Eventually we are going to have to switch to renewable energy or maybe if we are lucky someone will figure out how to make fusion power work (and work safely of course), so we may as well start doing this now.
stomv says
Sure, supply and demand, right?
It turns out that those fracking shale aren’t drilling for natural gas. Not really. They’re really drilling for oil, or more precisely, liquid hydrocarbons. They get natural gas as a byproduct, and are happy to sell it, but the gas doesn’t justify the risk of drilling the well — the oil does. It is the global oil market which has made fracking so attractive, regardless of the low price of the gas market.
It’s true that in the mid term, traditional gas plays might slow down — but there’s no slowing the fracking game in the foreseeable future. It’s also true that America might allow for the construction and operation of a slew of offshore LNG terminals (like Everett). But, until then, there’s a massive price difference between low prices in tUSA&Canada [and Russia] and higher prices elsewhere.
The price of gas is remarkably lower than it’s been in quite a long time — your heat bills should be lower.
To be clear, I don’t disagree — we really do need to keep pushing for more renewables, to reduce our use of gas and coal. It’s a journey of many miles, so lets start taking steps in the right direction.
Christopher says
Those of us with an interest in saving the planet would very much prefer that renewable power be cheap so as to encourage its use.
lynne says
Fossil fuel plants have long been able to EXTERNALIZE the costs of their business. Pollution, global climate change, even the building of those plants were often subsidized. They don’t have to pay to clean up their messes most of the time and they certainly don’t have to be the ones addressing global climate change – no, the rest of us have to do that.

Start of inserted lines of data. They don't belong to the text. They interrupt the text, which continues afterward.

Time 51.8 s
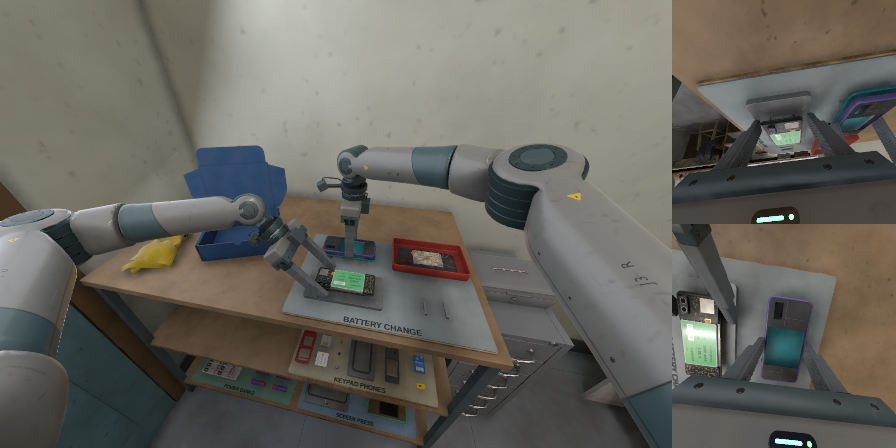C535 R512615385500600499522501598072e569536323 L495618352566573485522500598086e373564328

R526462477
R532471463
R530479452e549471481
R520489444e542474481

Compare that to the modest (in many cases VERY modest, comparitively) subsidies wind and solar get.
If fossil fuels (and nuclear) had to face the entire costs of their negative results, they would be SOOOO much more expensive than building and setting up a wind farm. SO much more.
lynne says
in the case of fossil fuels, the fact that the getting of the fuel (fracking, oil drilling, coal mining like mountaintop mining) are heavily subsidized and externalized. Who cleans up after a mountaintop has been removed and the rivers are heavily polluted? Who is going to address the water that can be put on fire from methane from local fracking, or damage done by the earthquakes fracking is causing? Not the companies! Oh no! Never them. Or else they’ve never crack open the ground in the first place, it’d be so expensive.
barbara says
Industrial machinery, with blades spinning @ 200 mph, does not belong in residential neighborhoods.

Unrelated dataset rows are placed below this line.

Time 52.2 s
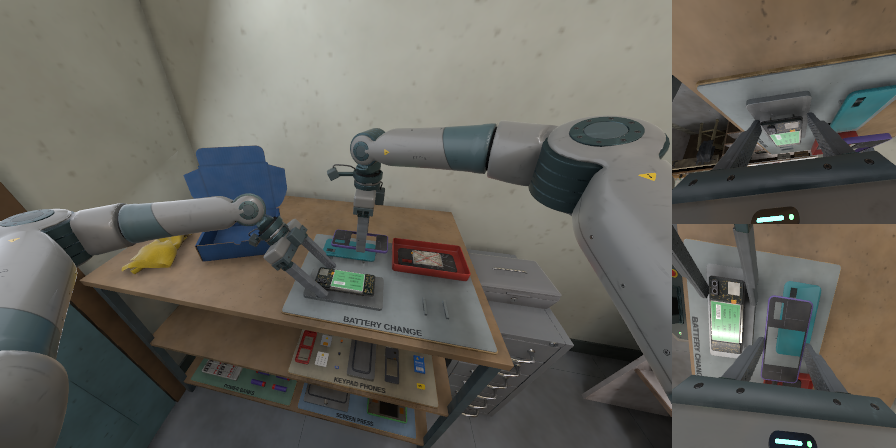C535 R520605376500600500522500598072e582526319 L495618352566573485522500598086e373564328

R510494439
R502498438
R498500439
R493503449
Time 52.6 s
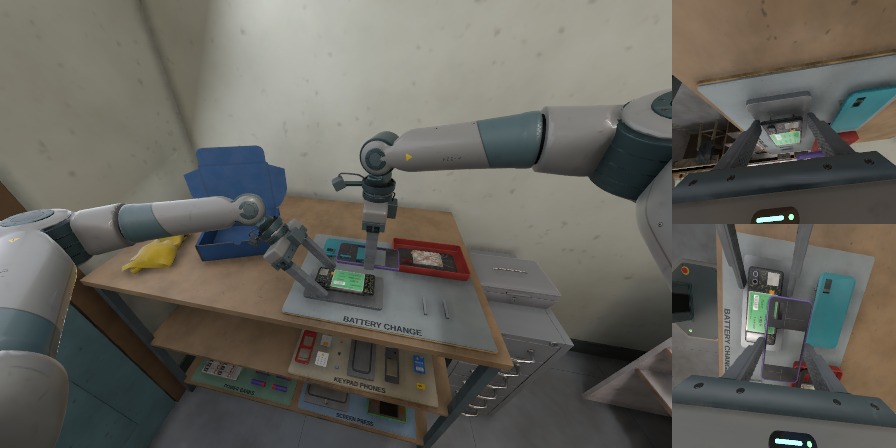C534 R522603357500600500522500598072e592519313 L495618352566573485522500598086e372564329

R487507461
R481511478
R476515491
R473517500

This tone of this article is dismissive of noise problems that plague the wind industry and the citizens subjected to associated health problems when wind turbines are deployed in their neighborhoods.

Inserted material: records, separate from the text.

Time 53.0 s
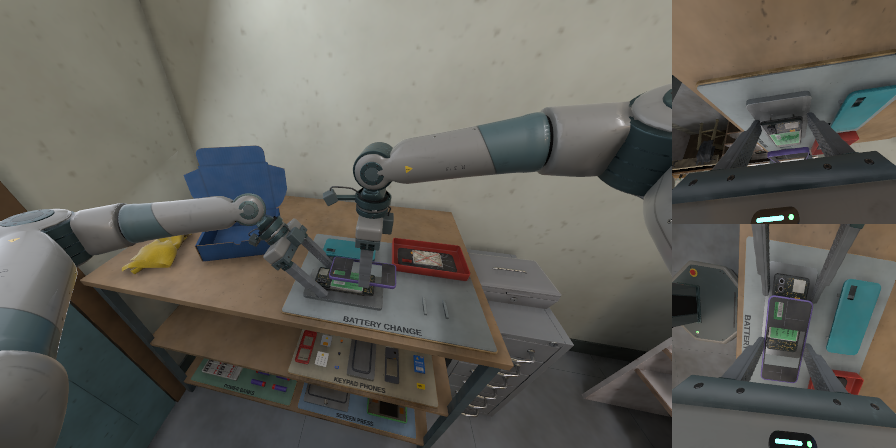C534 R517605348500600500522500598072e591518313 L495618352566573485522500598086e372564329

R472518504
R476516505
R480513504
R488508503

Perhaps the State would be more sympathetic if fewer Public Officials were in the wind business, and more Public Officials had industrial wind turbines in their backyards.
As for Cape Wind, we need and are entitled to a reliable energy source that’s commercially reasonable. Cape Wind is neither, nor, as Cape Wind is “discontinued”, “sinking”, “shifting” and “corroding”, as specified by the developer and installed offshore UK, the evidence:
http://bjdurk.newsvine.com/_news/2012/07/29/13018297-cape-wind-is-discontinued-sinking-shifting-and-corroding-by-developers-specifications
SomervilleTom says
Home Depot offers a leaf blower and proudly advertises “air speeds measuring up to 235 mph you can tackle tough cleanup chores”.
I’m confident that “blades spinning @ 200 mph” are no more dangerous than that leaf blower. I think you’ll find such “industrial machinery” is far more common in residential neighborhoods than you suggest.
I don’t know about anyone else, but I’ll take the wind turbine over the leaf blower any time.
danfromwaltham says
I use a rake, so should everyone else.